Fairerweise müsste die Frage lauten: «Warum sind so viele Menschen so kindisch?» Frauen haben in diesem Punkt keine Monopolstellung, wie ein Blick in die Tagespresse zeigt. Dennoch gibt es wesentliche Unterschiede zwischen männlicher und weiblicher Unreife, und die ist der Sozialisierung geschuldet, also der Art, wie Kinder betrachtet und behandelt werden: Wie spricht man zu Mädchen? Was lobt man? Was nicht? Wann ist ein Mädchen lieb und anständig? Wann nicht?

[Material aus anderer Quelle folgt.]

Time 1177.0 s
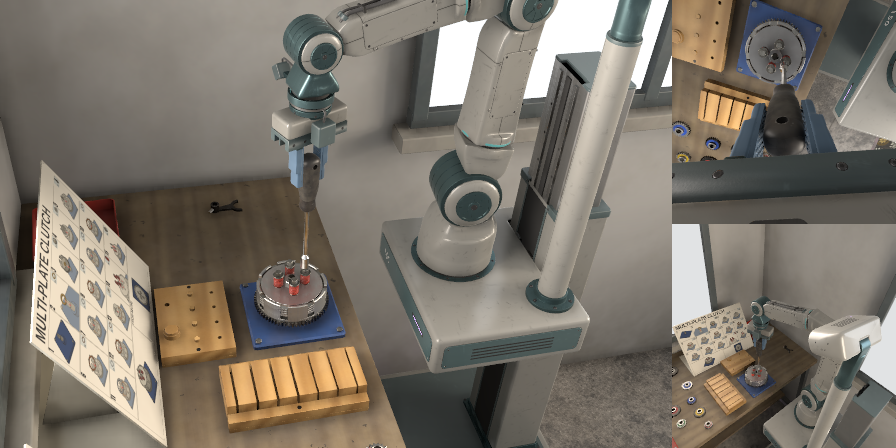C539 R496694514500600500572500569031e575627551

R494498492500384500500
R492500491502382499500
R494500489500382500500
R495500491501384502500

Auch wenn wir es für überholt und falsch halten, und zwar zu Recht, gilt ein männlicher Jugendlicher, der seine Gefühle zeigt, noch immer als unmännlich, während eine junge Frau, die ihre Meinung sagt, bald als unbequem und aufmüpfig gilt.

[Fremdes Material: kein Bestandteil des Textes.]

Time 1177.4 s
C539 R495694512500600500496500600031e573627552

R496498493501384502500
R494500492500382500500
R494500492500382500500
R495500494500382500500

«Wir sollten uns gut überlegen, was wir unseren Töchtern sagen»
Man lehnt sich wohl nicht allzu weit aus dem Fenster, wenn man behauptet, dass Frauen zu einer gewissen Kindlichkeit geradezu erzogen werden. Sie werden für das Mädchenhafte gelobt, also für das Hübsche, Unschuldige, Niedliche, während man ihnen immer wieder zu verstehen gibt, dass Selbstbewusstsein und Unabhängigkeit etwas ist, an dem sich nur Huren und Hexen versuchen. Kein Wunder, bleiben viele von ihnen auf einer Teenager-Entwicklungsstufe stehen – es ist der Platz, den wir ihnen zuweisen und auf dem sie sich sicher fühlen.
Die attraktiven unter ihnen sind es ausserdem gewohnt, dass ihnen ohnehin ständig von allen Seiten die Welt zu Füssen gelegt wird. Sie kennen keine Widerrede und keine Kritik, und wenn sie dann doch mal erfolgt, empfinden sie es als Majestätsbeleidigung – und reagieren wie ein Kind mit Wut und Tränen darauf. Das ist mühsam und ärgerlich, aber eben die Folge von jahrzehntelangem «Du bist aber herzig!». Wir sollten uns gut überlegen, was wir unseren Töchtern sagen. Wir prägen damit ihr Leben. Und das all jener, die mit ihnen zu tun haben werden.